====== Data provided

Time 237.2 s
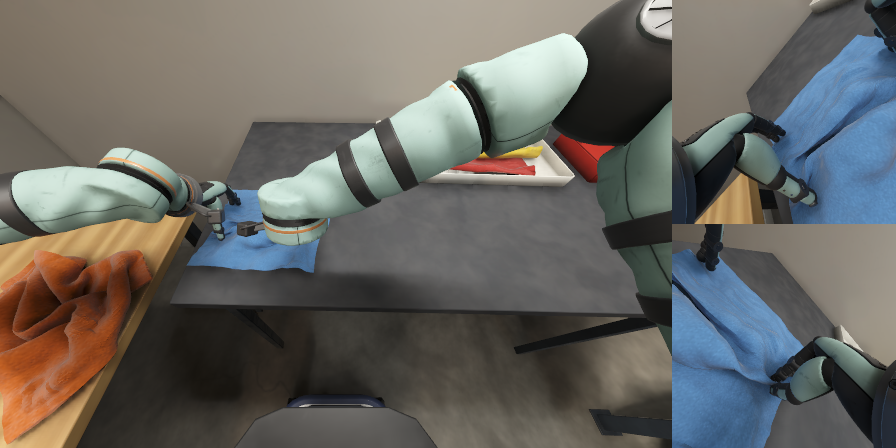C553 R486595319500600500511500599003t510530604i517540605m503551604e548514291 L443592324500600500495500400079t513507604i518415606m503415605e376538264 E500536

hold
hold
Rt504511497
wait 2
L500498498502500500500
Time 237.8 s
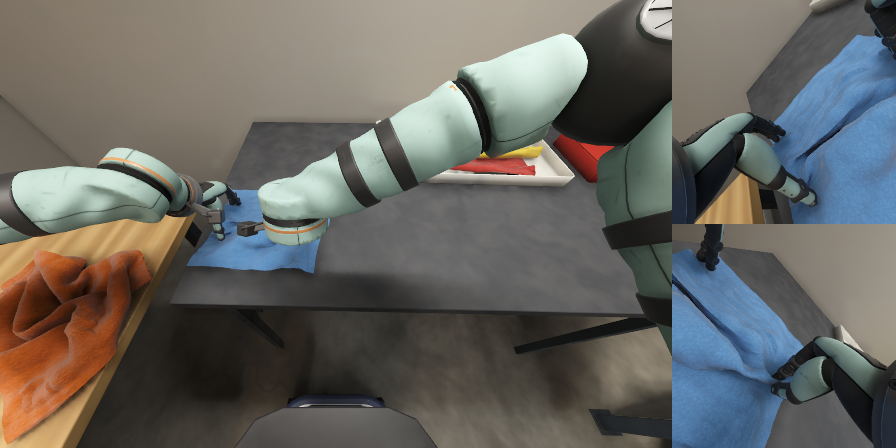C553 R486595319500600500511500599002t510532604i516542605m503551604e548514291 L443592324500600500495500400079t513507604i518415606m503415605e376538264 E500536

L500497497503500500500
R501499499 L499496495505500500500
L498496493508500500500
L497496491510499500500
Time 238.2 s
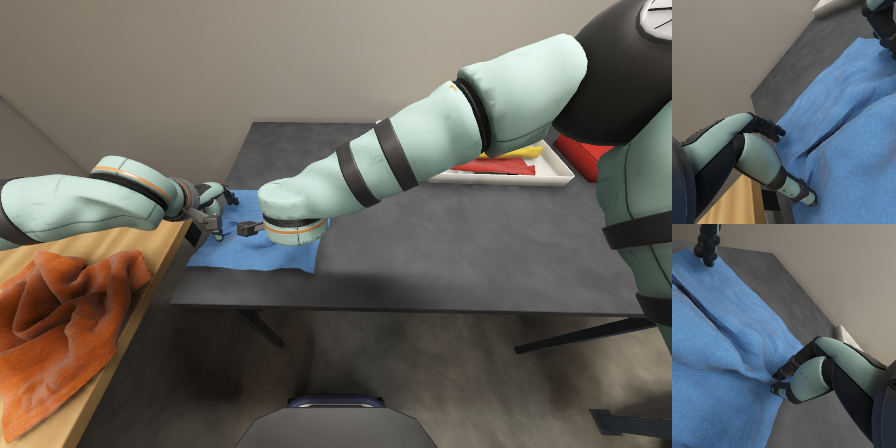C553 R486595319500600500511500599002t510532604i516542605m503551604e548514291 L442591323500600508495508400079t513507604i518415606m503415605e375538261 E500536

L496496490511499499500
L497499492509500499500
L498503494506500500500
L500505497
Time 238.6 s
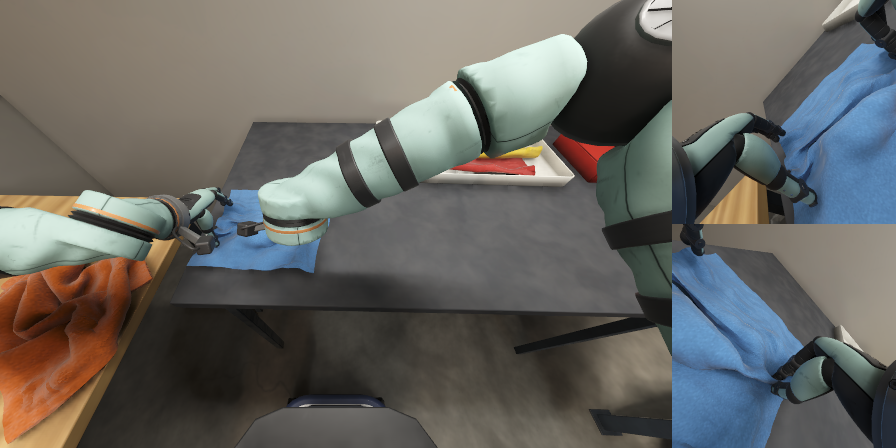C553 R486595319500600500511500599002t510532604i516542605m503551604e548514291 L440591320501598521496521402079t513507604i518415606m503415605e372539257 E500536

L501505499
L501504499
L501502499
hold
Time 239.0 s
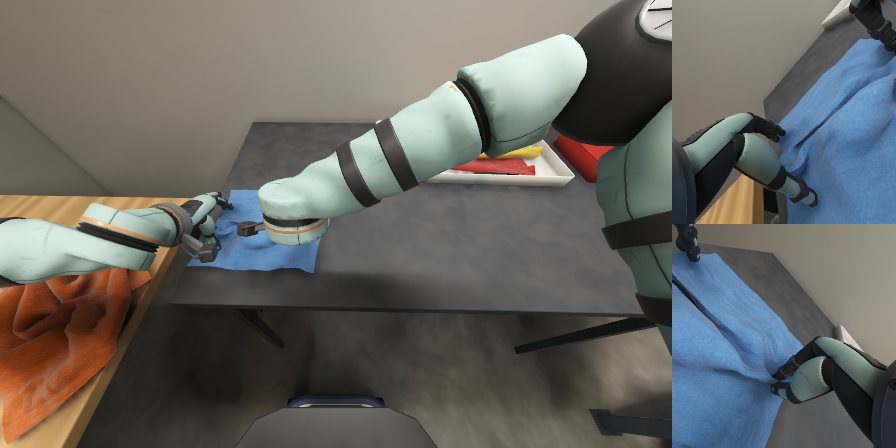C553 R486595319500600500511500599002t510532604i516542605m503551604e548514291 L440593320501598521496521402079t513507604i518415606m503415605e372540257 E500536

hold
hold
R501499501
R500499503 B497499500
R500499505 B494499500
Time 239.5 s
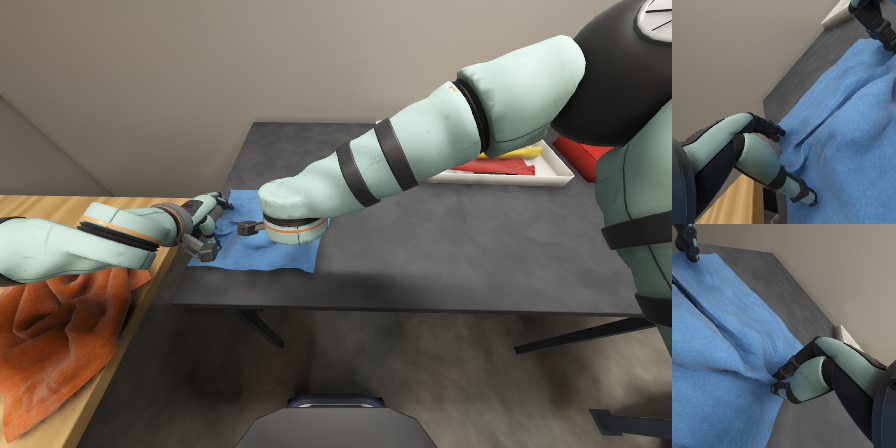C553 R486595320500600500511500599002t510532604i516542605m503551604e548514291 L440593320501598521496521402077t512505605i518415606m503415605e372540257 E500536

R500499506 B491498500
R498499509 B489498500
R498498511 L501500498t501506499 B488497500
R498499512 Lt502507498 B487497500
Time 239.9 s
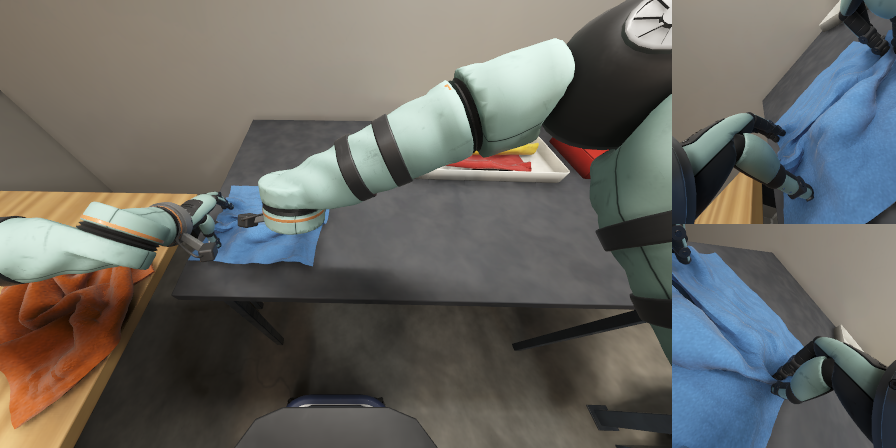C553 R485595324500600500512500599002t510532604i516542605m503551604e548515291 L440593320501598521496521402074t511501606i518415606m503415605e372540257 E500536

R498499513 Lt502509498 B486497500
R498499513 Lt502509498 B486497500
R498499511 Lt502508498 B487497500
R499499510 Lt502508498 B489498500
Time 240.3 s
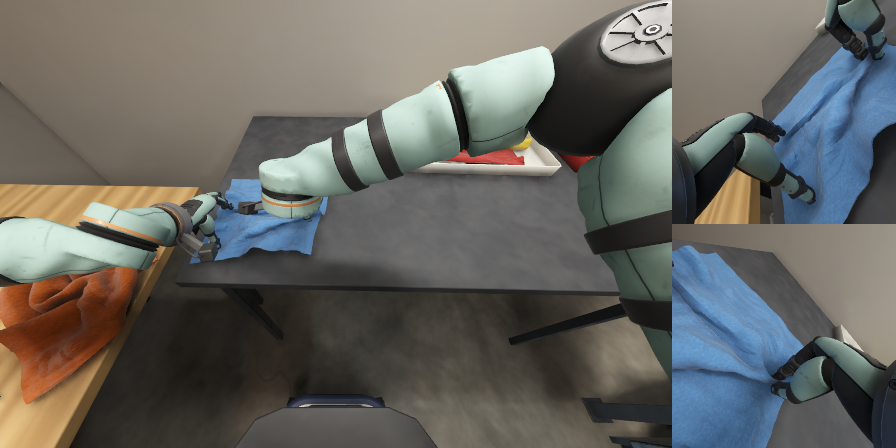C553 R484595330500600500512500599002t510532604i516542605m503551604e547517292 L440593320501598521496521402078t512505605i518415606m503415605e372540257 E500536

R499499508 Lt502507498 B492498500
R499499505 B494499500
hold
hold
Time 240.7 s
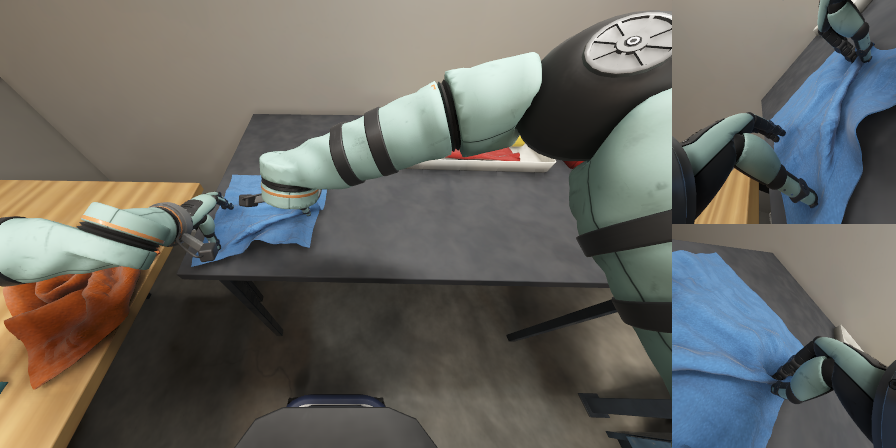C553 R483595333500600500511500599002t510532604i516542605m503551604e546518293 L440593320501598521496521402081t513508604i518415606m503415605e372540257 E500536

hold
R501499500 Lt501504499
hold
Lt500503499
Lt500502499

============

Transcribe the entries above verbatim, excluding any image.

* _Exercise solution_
Time 237.2 s
C553 R486595319500600500511500599003t510530604i517540605m503551604e548514291 L443592324500600500495500400079t513507604i518415606m503415605e376538264 E500536

hold
hold
Rt504511497
wait 2
L500498498502500500500
Time 237.8 s
C553 R486595319500600500511500599002t510532604i516542605m503551604e548514291 L443592324500600500495500400079t513507604i518415606m503415605e376538264 E500536

L500497497503500500500
R501499499 L499496495505500500500
L498496493508500500500
L497496491510499500500
Time 238.2 s
C553 R486595319500600500511500599002t510532604i516542605m503551604e548514291 L442591323500600508495508400079t513507604i518415606m503415605e375538261 E500536

L496496490511499499500
L497499492509500499500
L498503494506500500500
L500505497
Time 238.6 s
C553 R486595319500600500511500599002t510532604i516542605m503551604e548514291 L440591320501598521496521402079t513507604i518415606m503415605e372539257 E500536

L501505499
L501504499
L501502499
hold
Time 239.0 s
C553 R486595319500600500511500599002t510532604i516542605m503551604e548514291 L440593320501598521496521402079t513507604i518415606m503415605e372540257 E500536

hold
hold
R501499501
R500499503 B497499500
R500499505 B494499500
Time 239.5 s
C553 R486595320500600500511500599002t510532604i516542605m503551604e548514291 L440593320501598521496521402077t512505605i518415606m503415605e372540257 E500536

R500499506 B491498500
R498499509 B489498500
R498498511 L501500498t501506499 B488497500
R498499512 Lt502507498 B487497500
Time 239.9 s
C553 R485595324500600500512500599002t510532604i516542605m503551604e548515291 L440593320501598521496521402074t511501606i518415606m503415605e372540257 E500536

R498499513 Lt502509498 B486497500
R498499513 Lt502509498 B486497500
R498499511 Lt502508498 B487497500
R499499510 Lt502508498 B489498500
Time 240.3 s
C553 R484595330500600500512500599002t510532604i516542605m503551604e547517292 L440593320501598521496521402078t512505605i518415606m503415605e372540257 E500536

R499499508 Lt502507498 B492498500
R499499505 B494499500
hold
hold
Time 240.7 s
C553 R483595333500600500511500599002t510532604i516542605m503551604e546518293 L440593320501598521496521402081t513508604i518415606m503415605e372540257 E500536

hold
R501499500 Lt501504499
hold
Lt500503499
Lt500502499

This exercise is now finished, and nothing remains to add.